Just because more targets support the VectorTy, less target (only x86) support the AMXTy ?

The logic is not make sense.

-xiang

I don’t know anything about AMX, but let me give you some pointers (no pun intended).

Regarding pointers, the direction LLVM is taking is to have just 2 pointer types: a data pointer type and a function pointer type. That’s it. That allows us to remove a lot of bitcasts between pointers. You see now that load instructions have an argument with the type, which for now is duplicated with the pointer type, but won’t be as soon as pointer types disappear.

So if you need a special pointer type that can’t be casted to other pointer types, the way to do it in LLVM is with a different address space. Then you can configure how many bits it takes, etc. And more importantly, pointers in that space can’t be casted to another space without using a special instruction (which LLVM optimizers won’t introduce).

FYI by using a different address space, you may lose a few optimizations, because optimizers assume nothing about the non-default address space.
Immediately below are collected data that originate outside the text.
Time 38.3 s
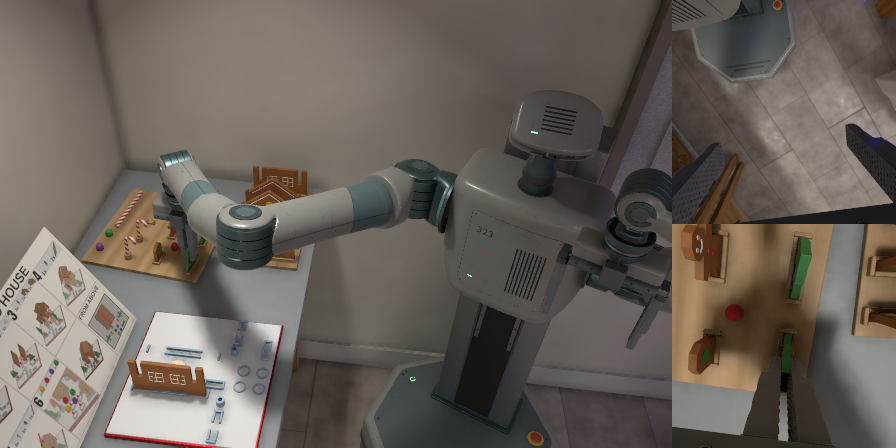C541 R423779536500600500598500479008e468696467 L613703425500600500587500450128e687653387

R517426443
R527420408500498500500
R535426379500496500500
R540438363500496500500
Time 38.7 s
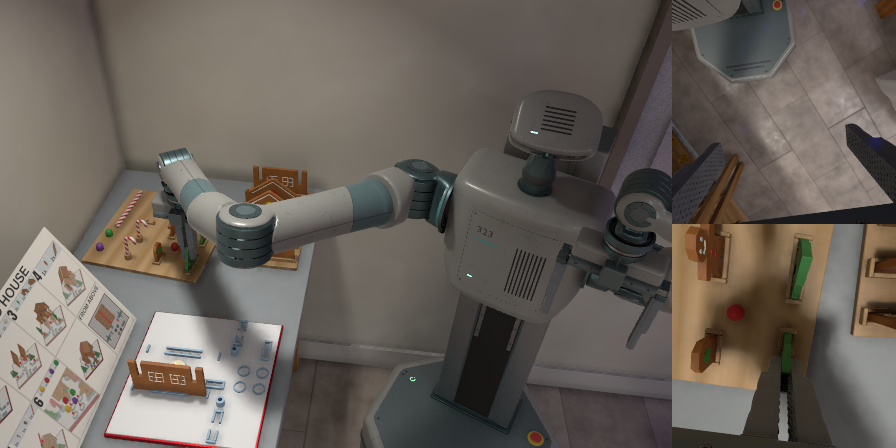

We have discussed an API to let folks express assumptions optimizers could make (e.g., is null == (void*)0 ?), but nothing was implemented so far.

Nuno

Hi,

We are developing prototypes for Intel Advanced Matrix Extensions (AMX) [1] programing model in Clang and LLVM [2].
We met several cases when the certain type we added are optimized unexpectedly in the middle-end. E.g. optimizing phi + biscast + load:

From
%a = load <256 x i32>, <256 x i32>* %mem, align 64
… …
%b = phi <256 x i32> [ %a, %label1 ], [%someother, %label2]
%c = bitcast <256 x i32> %b to x86_amx
To
%a = bitcast <256 x i32>* %mem to x86_amx*
%b = load x86_amx, x86_amx*, align 64
… …
%c = phi x86_amx [ %b, %label1 ], [%someother, %label2]

To prevent such unexpected transforms, we concretely added the type check in each point of the optimizations.
Roman pointed out the changes are not the right direction [3], and thought it’s bug for backend. While we agreed backend might be able to handle it for the functionality, we think it is better to handle it in the midden-end since they are negative optimizations for AMX.
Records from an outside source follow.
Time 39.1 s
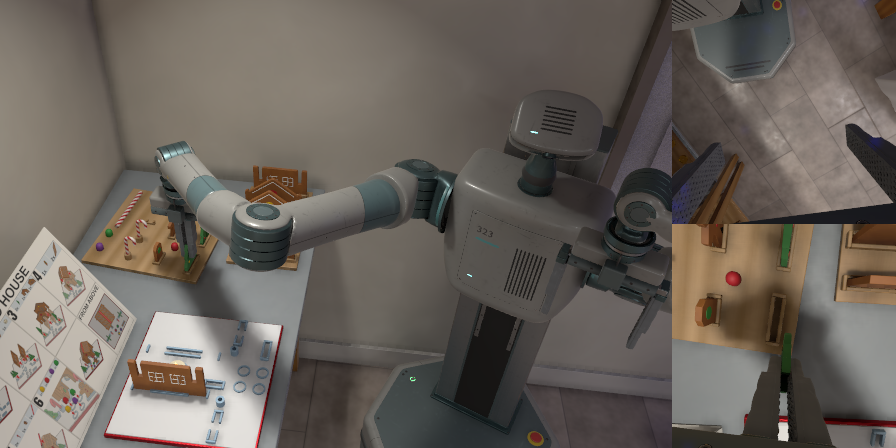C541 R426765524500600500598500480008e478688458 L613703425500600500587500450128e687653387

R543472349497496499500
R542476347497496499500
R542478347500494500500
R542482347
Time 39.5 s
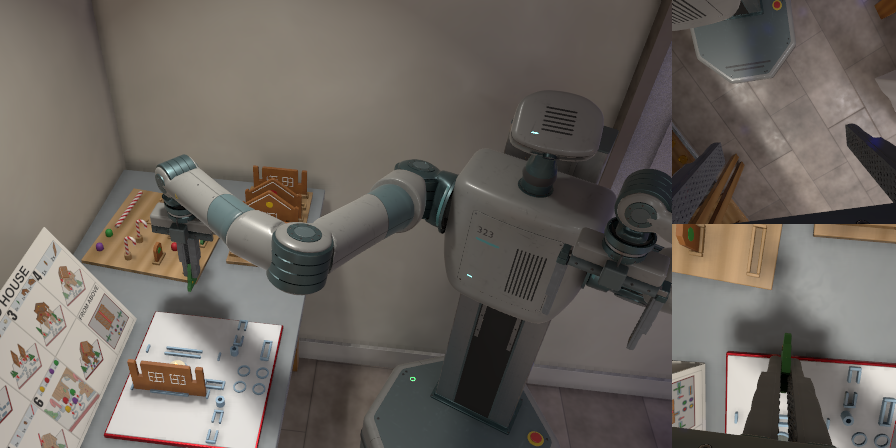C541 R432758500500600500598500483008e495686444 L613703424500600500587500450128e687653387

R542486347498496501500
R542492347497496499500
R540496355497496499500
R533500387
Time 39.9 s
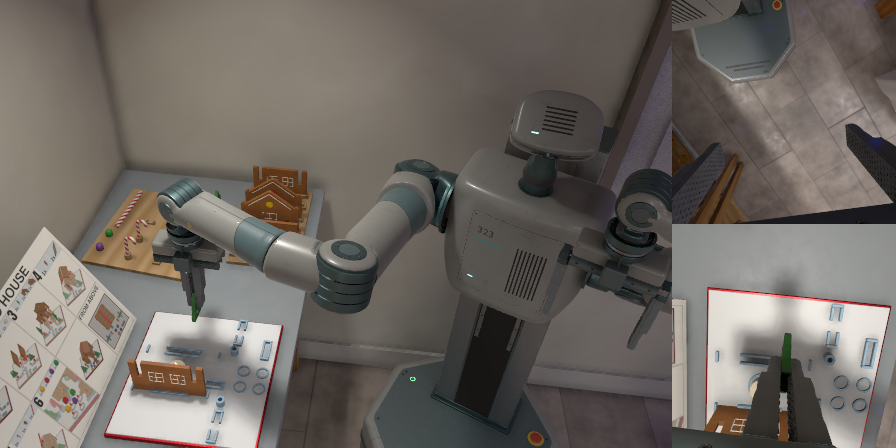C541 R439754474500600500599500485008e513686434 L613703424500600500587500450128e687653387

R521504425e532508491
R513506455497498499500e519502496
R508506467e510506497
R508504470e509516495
First, let me put some background here:
x86_amx* is different from trivial pointers.
The AMX load instruction is much different from other load instructions. It is not only need the memory address but also the shape / stride of the tile register. We did some extra work in the backend to deduce the shape information from the context. We don’t want the pass to add new x86_amx related usage because this will result in the difficulty in deduction. That said bitcasting other pointer types to x86_amx* is not trivial as assumed here.
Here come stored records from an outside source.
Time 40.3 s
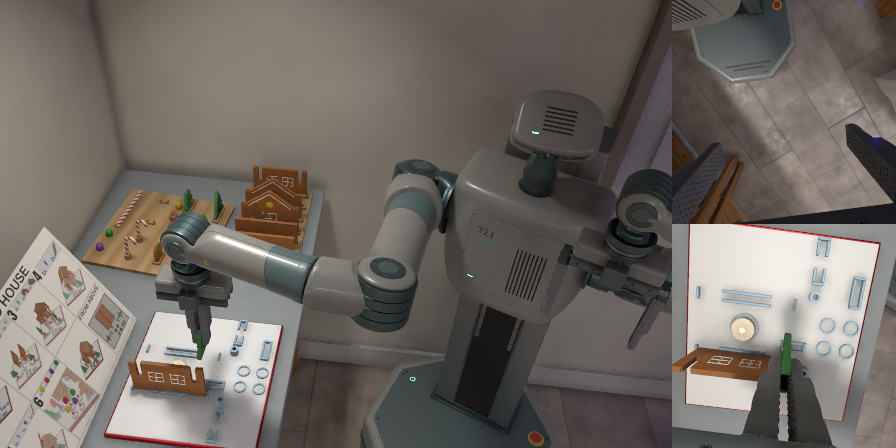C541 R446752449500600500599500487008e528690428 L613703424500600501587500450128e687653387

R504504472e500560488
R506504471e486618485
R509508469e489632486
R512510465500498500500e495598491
The problem appears to be that this difference is not modeled or specified in LLVM IR AFAICT. The current LangRef does not appear to specific `x86_amx` to start with. If pointers to `x86_amx` have different semantics than regular LLVM pointer types, using regular LLVM pointer types for pointers to `x86_amx` may not be appropriate. I’ve not followed the previous AMX discussions closely, but it sounds like it may be good to reconsider how x86_amx pointers are modeled in LVM IR.

Also note that `bitcast` is specified as `no-op` (https://llvm.org/docs/LangRef.html#id293) (expect for pointers with different address spaces), but from what you mentioned above this does not match the semantics for `x86_amx*`. It sounds like this is the underlying problem that should be addressed, because trying to update various middle end optimization tot ry to enforce the special semantics does not seem to be a scalable solution.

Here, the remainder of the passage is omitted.